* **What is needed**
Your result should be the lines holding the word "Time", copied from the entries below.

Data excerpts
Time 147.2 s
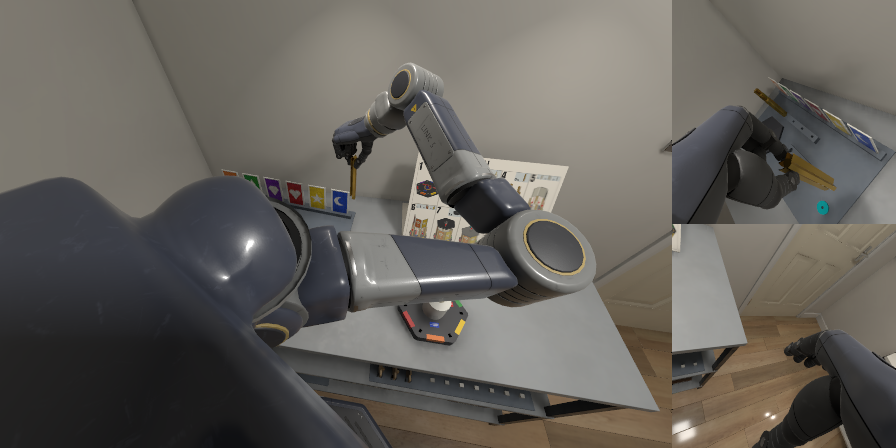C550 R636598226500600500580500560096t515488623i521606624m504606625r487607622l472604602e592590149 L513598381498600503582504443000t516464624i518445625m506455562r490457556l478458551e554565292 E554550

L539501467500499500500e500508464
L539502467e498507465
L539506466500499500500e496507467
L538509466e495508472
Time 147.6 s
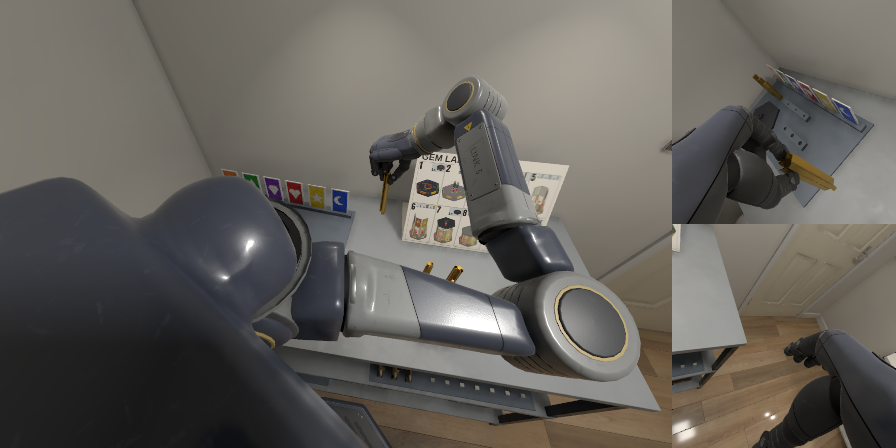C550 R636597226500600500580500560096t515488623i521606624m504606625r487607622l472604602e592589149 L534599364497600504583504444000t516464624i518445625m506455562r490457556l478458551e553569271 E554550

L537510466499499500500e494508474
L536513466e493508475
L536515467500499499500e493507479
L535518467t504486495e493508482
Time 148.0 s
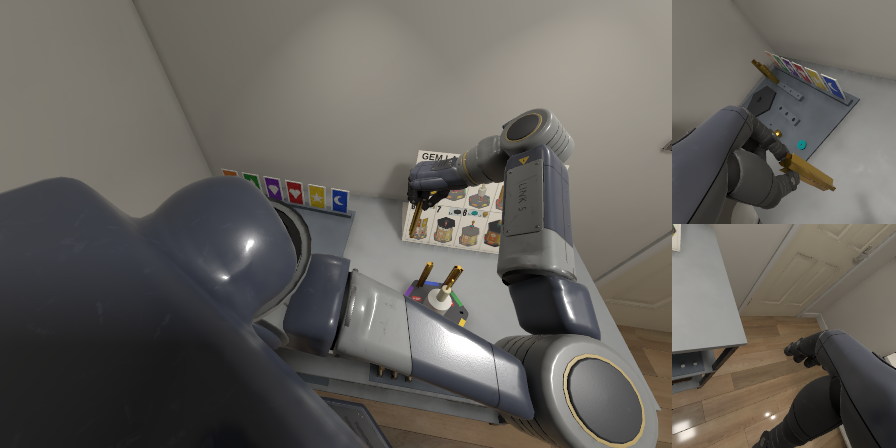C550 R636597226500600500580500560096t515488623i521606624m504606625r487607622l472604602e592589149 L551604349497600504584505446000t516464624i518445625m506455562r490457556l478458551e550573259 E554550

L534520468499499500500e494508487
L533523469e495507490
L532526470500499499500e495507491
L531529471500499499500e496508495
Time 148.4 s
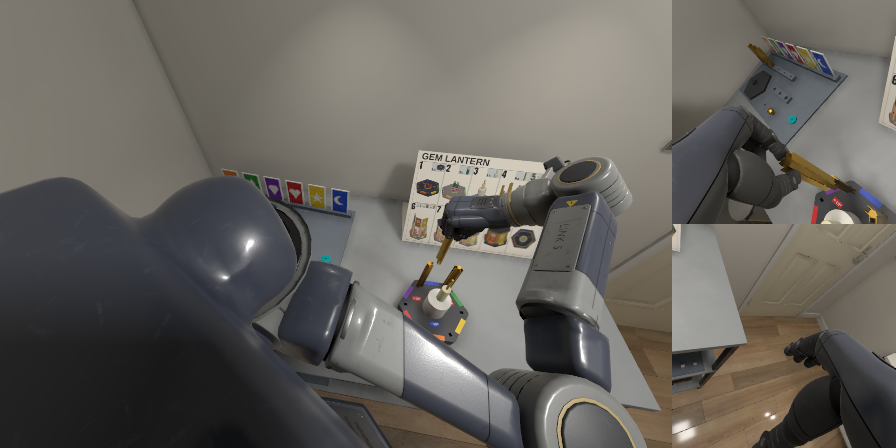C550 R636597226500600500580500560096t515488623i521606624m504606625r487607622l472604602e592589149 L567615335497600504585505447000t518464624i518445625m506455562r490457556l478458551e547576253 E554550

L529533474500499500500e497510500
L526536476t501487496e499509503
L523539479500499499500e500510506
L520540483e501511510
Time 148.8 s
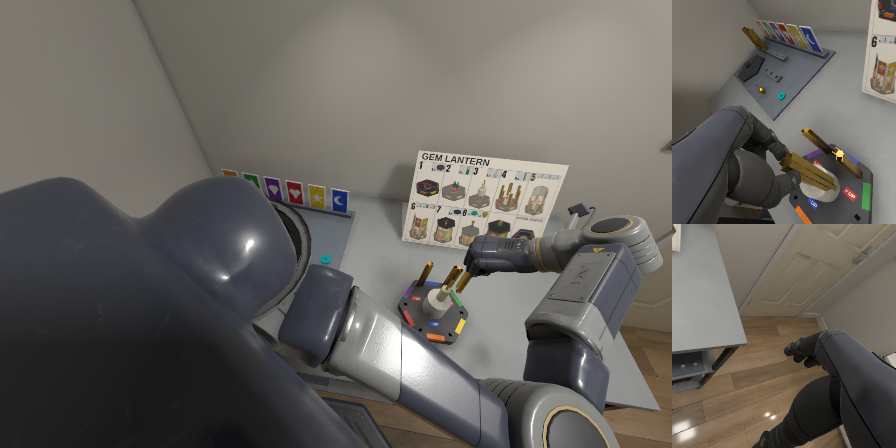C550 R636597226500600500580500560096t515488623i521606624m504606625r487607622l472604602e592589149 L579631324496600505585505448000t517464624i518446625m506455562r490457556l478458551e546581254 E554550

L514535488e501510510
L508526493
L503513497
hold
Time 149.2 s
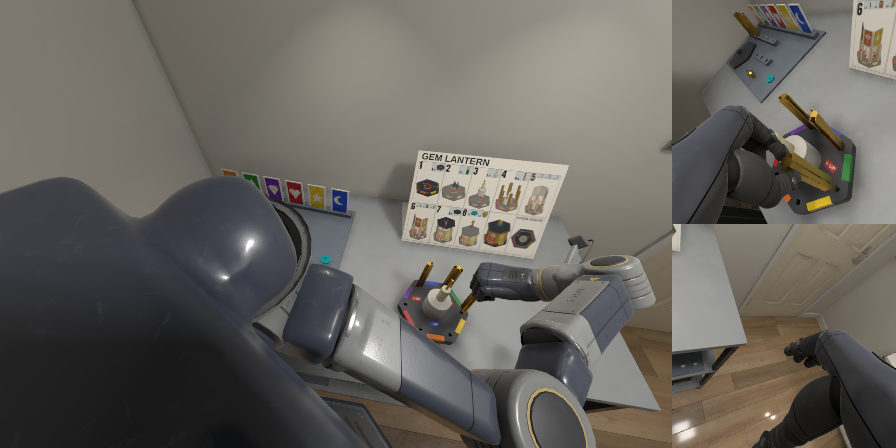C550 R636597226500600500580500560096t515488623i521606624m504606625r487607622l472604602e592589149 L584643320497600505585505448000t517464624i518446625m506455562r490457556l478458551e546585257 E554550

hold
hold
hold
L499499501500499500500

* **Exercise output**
Time 147.2 s
Time 147.6 s
Time 148.0 s
Time 148.4 s
Time 148.8 s
Time 149.2 s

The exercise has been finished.